The judge here noted that the resolution of the one-communication issue could have ripple effects that could either increase or block the volume of TCPA lawsuits filed by consumers, since neither the FCC nor the Supreme Court following Spokeo have provided regulations or guidance regarding what actual harm is caused by unsolicited text messages.
Judge in LendingClub, FTC Case Focuses on Reasonable Consumer Application
In April 2018 the FTC filed a complaint against LendingClub Corporation alleging deceptive and unfair practices by the company in connection with the promise of “no hidden fees” for loans. At the time the case came before the court, however, this promise had been removed from the company’s site, resulting in a rebuke of the FTC by the court for continuing a case that should have settled.
In addition to the hidden fees issue, the FTC claimed that consumers had also complained that the lender had withdrawn money from borrower bank accounts after the loan was paid in full and engaged in misleading application confirmations for consumers who were not qualified for any loan.
In June, LendingClub moved to dismiss, claiming that the FTC’s deception arguments concerning fees were inaccurate as the disclosures complied with the Truth in Lending Act. The defendant argued that these disclosures were easily discovered by a consumer reasonably researching or submitting an application. But U.S. Magistrate Judge Jacqueline Scott Corley disagreed, noting that thousands of consumers had complained about the same issues, thus making it clear that these disclosures were misleading and confusing at best. She added that it was unlikely that thousands of consumers were acting unreasonably as LendingClub appeared to suggest.
But the court also admonished the FTC for taking the matter to court rather than agreeing to settle, after LendingTree had agreed to remedy the allegedly offensive fee disclosures.

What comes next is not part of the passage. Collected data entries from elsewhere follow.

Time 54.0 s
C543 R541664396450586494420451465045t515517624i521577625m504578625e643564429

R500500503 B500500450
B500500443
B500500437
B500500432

She also suggested that the FTC’s bid for injunctive relief was not strong, noting that “the allegations are thin here.” In harsh words to both parties, Judge Corley strongly suggested that the parties settle the matter rather than continue to waste the court’s time.
The case is Federal Trade Commission v. LendingClub Corporation, case number 3:18-cv-02454-JSC, filed in the U.S. District Court for the Northern District of California.
Whether LendingClub ultimately succeeds in this case or settles with the FTC, the lesson here is clear – compliance with applicable disclosure laws (in this case, TILA) may not be enough in regulators’ eyes if other advertising and terminology used to promote the advertised products could still be considered confusing to a reasonable consumer.